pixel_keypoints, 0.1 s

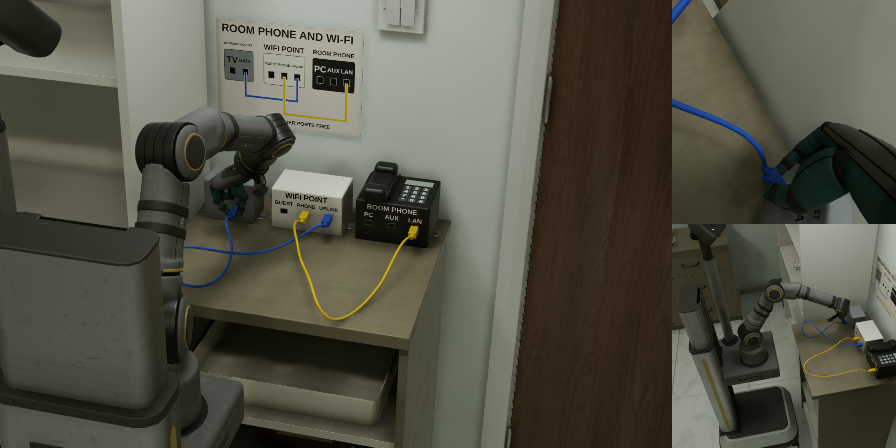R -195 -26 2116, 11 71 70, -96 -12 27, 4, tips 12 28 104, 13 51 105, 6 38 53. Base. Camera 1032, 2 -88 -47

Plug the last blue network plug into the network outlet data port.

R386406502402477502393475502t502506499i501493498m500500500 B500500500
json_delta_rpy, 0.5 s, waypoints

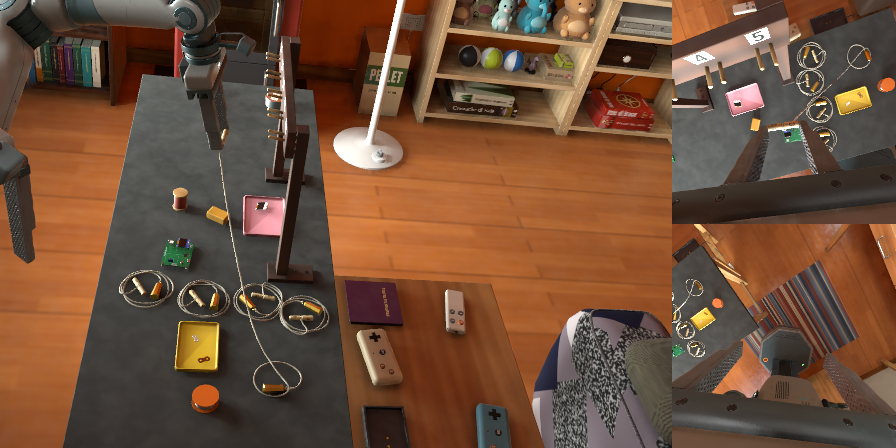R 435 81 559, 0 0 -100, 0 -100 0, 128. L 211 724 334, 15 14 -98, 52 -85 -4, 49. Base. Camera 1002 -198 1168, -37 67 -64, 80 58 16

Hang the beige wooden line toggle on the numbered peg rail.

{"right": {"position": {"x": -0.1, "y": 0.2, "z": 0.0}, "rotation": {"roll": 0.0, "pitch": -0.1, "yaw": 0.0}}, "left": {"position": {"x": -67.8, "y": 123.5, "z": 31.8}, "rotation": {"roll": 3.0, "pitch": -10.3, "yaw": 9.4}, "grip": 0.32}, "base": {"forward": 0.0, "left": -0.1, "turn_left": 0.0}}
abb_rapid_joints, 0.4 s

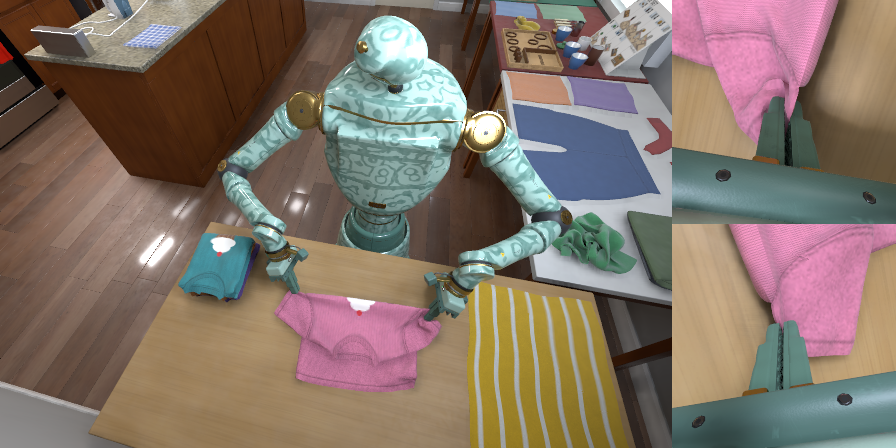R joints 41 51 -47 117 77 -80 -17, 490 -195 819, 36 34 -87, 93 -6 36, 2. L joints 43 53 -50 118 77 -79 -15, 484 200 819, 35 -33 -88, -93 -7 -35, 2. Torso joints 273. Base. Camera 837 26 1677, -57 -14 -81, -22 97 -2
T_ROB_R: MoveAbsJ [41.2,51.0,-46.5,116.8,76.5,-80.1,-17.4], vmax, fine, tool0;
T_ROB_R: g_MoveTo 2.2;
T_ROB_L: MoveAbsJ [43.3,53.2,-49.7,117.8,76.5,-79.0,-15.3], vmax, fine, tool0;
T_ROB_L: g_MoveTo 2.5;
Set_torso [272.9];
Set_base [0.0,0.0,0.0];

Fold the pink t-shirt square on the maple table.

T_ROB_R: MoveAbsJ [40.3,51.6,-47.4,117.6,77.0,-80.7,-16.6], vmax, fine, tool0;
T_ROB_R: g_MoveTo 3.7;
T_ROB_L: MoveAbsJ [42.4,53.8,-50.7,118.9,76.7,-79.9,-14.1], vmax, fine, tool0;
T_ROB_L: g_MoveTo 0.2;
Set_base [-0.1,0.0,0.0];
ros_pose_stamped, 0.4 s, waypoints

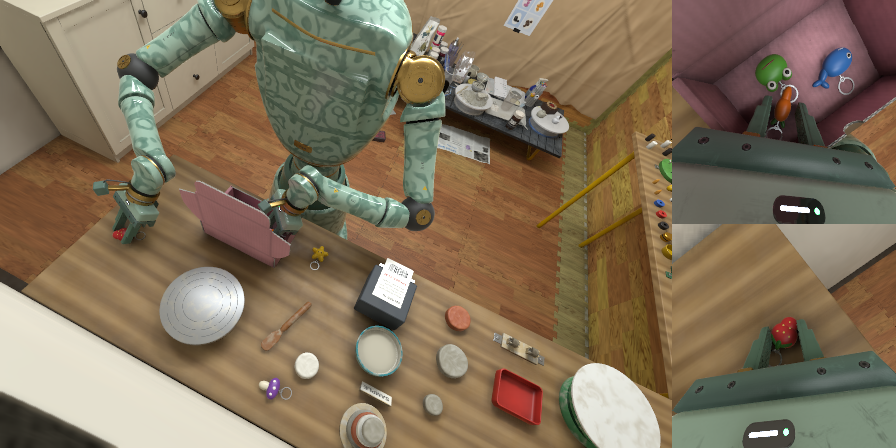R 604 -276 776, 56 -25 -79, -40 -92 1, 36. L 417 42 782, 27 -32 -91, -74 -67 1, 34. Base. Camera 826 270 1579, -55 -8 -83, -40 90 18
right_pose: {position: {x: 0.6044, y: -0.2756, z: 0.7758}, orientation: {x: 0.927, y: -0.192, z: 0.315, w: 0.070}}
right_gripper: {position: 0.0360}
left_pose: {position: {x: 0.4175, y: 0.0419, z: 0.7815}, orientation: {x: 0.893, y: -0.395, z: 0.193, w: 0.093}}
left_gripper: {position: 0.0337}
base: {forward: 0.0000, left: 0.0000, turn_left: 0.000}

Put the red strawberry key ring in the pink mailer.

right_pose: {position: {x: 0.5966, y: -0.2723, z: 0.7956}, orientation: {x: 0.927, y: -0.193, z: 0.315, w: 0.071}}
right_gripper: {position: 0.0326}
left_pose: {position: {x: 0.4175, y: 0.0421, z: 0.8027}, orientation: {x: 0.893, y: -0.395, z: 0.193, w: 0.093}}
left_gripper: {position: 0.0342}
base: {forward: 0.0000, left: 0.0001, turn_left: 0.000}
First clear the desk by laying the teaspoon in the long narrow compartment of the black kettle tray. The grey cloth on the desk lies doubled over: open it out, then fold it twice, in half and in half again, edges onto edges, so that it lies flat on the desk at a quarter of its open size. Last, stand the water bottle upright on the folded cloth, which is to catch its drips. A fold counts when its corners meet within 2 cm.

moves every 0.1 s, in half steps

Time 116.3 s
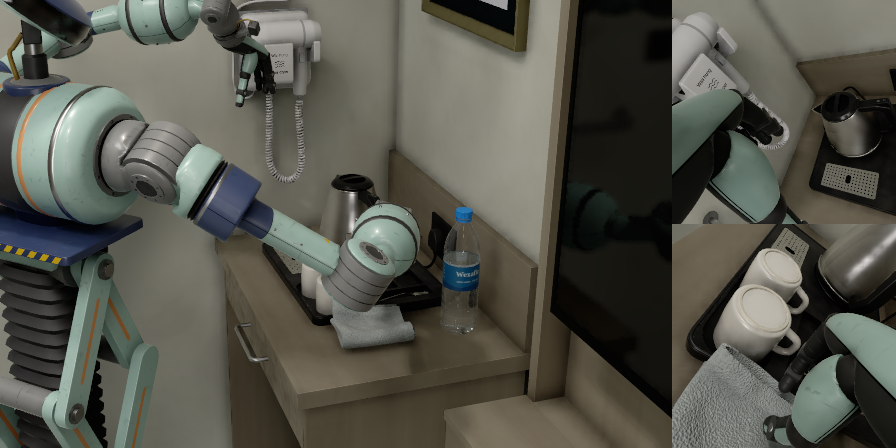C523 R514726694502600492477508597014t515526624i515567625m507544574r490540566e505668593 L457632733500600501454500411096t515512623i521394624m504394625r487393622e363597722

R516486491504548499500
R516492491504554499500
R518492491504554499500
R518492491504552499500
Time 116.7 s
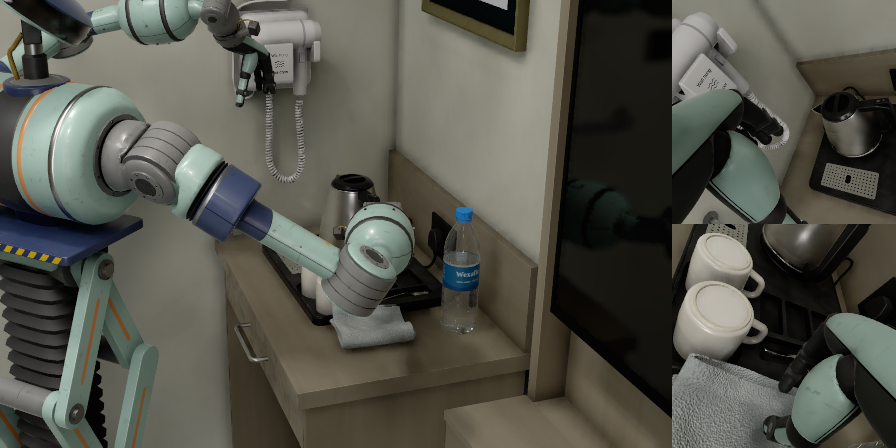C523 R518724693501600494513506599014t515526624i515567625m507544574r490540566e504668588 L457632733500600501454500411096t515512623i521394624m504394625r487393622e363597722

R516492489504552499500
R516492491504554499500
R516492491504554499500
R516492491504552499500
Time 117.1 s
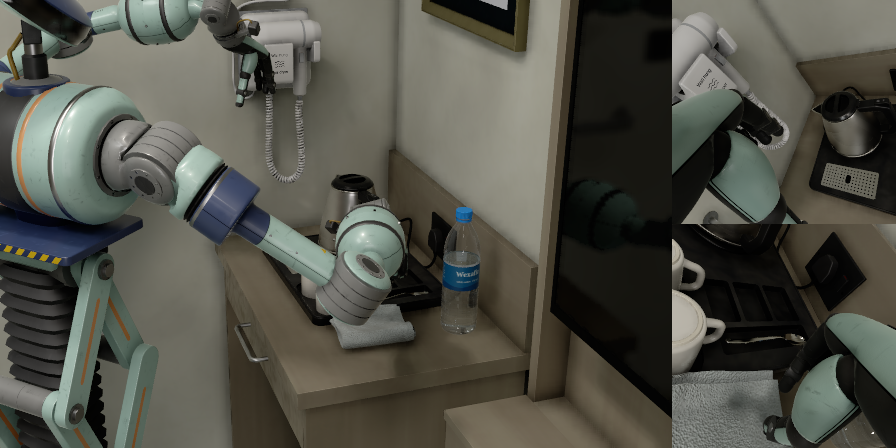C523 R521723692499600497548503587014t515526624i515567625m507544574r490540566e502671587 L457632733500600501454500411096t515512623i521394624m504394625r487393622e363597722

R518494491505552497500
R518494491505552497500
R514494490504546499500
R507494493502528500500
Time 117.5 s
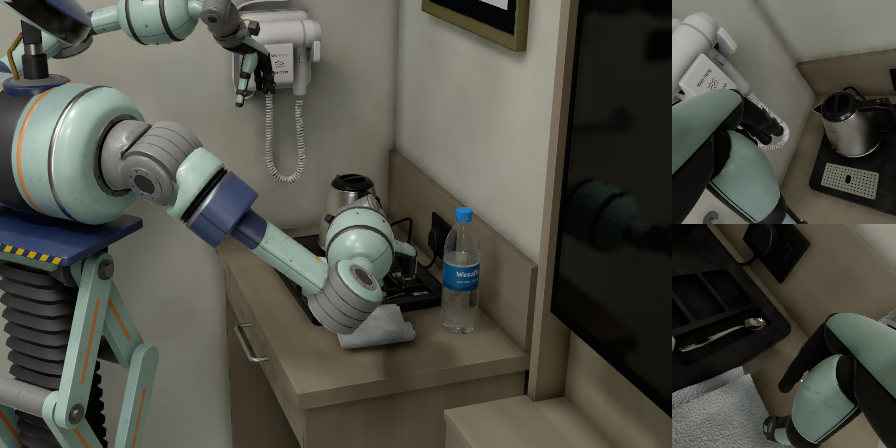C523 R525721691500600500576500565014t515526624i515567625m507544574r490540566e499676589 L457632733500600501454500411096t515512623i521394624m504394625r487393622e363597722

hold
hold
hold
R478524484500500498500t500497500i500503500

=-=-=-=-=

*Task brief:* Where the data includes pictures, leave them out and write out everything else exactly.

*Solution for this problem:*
pixel_keypoints, 0.1 s

R -195 -26 2116, 11 71 70, -96 -12 27, 4, tips 12 28 104, 13 51 105, 6 38 53. Base. Camera 1032, 2 -88 -47

Plug the last blue network plug into the network outlet data port.

R386406502402477502393475502t502506499i501493498m500500500 B500500500
json_delta_rpy, 0.5 s, waypoints

R 435 81 559, 0 0 -100, 0 -100 0, 128. L 211 724 334, 15 14 -98, 52 -85 -4, 49. Base. Camera 1002 -198 1168, -37 67 -64, 80 58 16

Hang the beige wooden line toggle on the numbered peg rail.

{"right": {"position": {"x": -0.1, "y": 0.2, "z": 0.0}, "rotation": {"roll": 0.0, "pitch": -0.1, "yaw": 0.0}}, "left": {"position": {"x": -67.8, "y": 123.5, "z": 31.8}, "rotation": {"roll": 3.0, "pitch": -10.3, "yaw": 9.4}, "grip": 0.32}, "base": {"forward": 0.0, "left": -0.1, "turn_left": 0.0}}
abb_rapid_joints, 0.4 s

R joints 41 51 -47 117 77 -80 -17, 490 -195 819, 36 34 -87, 93 -6 36, 2. L joints 43 53 -50 118 77 -79 -15, 484 200 819, 35 -33 -88, -93 -7 -35, 2. Torso joints 273. Base. Camera 837 26 1677, -57 -14 -81, -22 97 -2
T_ROB_R: MoveAbsJ [41.2,51.0,-46.5,116.8,76.5,-80.1,-17.4], vmax, fine, tool0;
T_ROB_R: g_MoveTo 2.2;
T_ROB_L: MoveAbsJ [43.3,53.2,-49.7,117.8,76.5,-79.0,-15.3], vmax, fine, tool0;
T_ROB_L: g_MoveTo 2.5;
Set_torso [272.9];
Set_base [0.0,0.0,0.0];

Fold the pink t-shirt square on the maple table.

T_ROB_R: MoveAbsJ [40.3,51.6,-47.4,117.6,77.0,-80.7,-16.6], vmax, fine, tool0;
T_ROB_R: g_MoveTo 3.7;
T_ROB_L: MoveAbsJ [42.4,53.8,-50.7,118.9,76.7,-79.9,-14.1], vmax, fine, tool0;
T_ROB_L: g_MoveTo 0.2;
Set_base [-0.1,0.0,0.0];
ros_pose_stamped, 0.4 s, waypoints

R 604 -276 776, 56 -25 -79, -40 -92 1, 36. L 417 42 782, 27 -32 -91, -74 -67 1, 34. Base. Camera 826 270 1579, -55 -8 -83, -40 90 18
right_pose: {position: {x: 0.6044, y: -0.2756, z: 0.7758}, orientation: {x: 0.927, y: -0.192, z: 0.315, w: 0.070}}
right_gripper: {position: 0.0360}
left_pose: {position: {x: 0.4175, y: 0.0419, z: 0.7815}, orientation: {x: 0.893, y: -0.395, z: 0.193, w: 0.093}}
left_gripper: {position: 0.0337}
base: {forward: 0.0000, left: 0.0000, turn_left: 0.000}

Put the red strawberry key ring in the pink mailer.

right_pose: {position: {x: 0.5966, y: -0.2723, z: 0.7956}, orientation: {x: 0.927, y: -0.193, z: 0.315, w: 0.071}}
right_gripper: {position: 0.0326}
left_pose: {position: {x: 0.4175, y: 0.0421, z: 0.8027}, orientation: {x: 0.893, y: -0.395, z: 0.193, w: 0.093}}
left_gripper: {position: 0.0342}
base: {forward: 0.0000, left: 0.0001, turn_left: 0.000}
First clear the desk by laying the teaspoon in the long narrow compartment of the black kettle tray. The grey cloth on the desk lies doubled over: open it out, then fold it twice, in half and in half again, edges onto edges, so that it lies flat on the desk at a quarter of its open size. Last, stand the water bottle upright on the folded cloth, which is to catch its drips. A fold counts when its corners meet within 2 cm.

moves every 0.1 s, in half steps

Time 116.3 s
C523 R514726694502600492477508597014t515526624i515567625m507544574r490540566e505668593 L457632733500600501454500411096t515512623i521394624m504394625r487393622e363597722

R516486491504548499500
R516492491504554499500
R518492491504554499500
R518492491504552499500
Time 116.7 s
C523 R518724693501600494513506599014t515526624i515567625m507544574r490540566e504668588 L457632733500600501454500411096t515512623i521394624m504394625r487393622e363597722

R516492489504552499500
R516492491504554499500
R516492491504554499500
R516492491504552499500
Time 117.1 s
C523 R521723692499600497548503587014t515526624i515567625m507544574r490540566e502671587 L457632733500600501454500411096t515512623i521394624m504394625r487393622e363597722

R518494491505552497500
R518494491505552497500
R514494490504546499500
R507494493502528500500
Time 117.5 s
C523 R525721691500600500576500565014t515526624i515567625m507544574r490540566e499676589 L457632733500600501454500411096t515512623i521394624m504394625r487393622e363597722

hold
hold
hold
R478524484500500498500t500497500i500503500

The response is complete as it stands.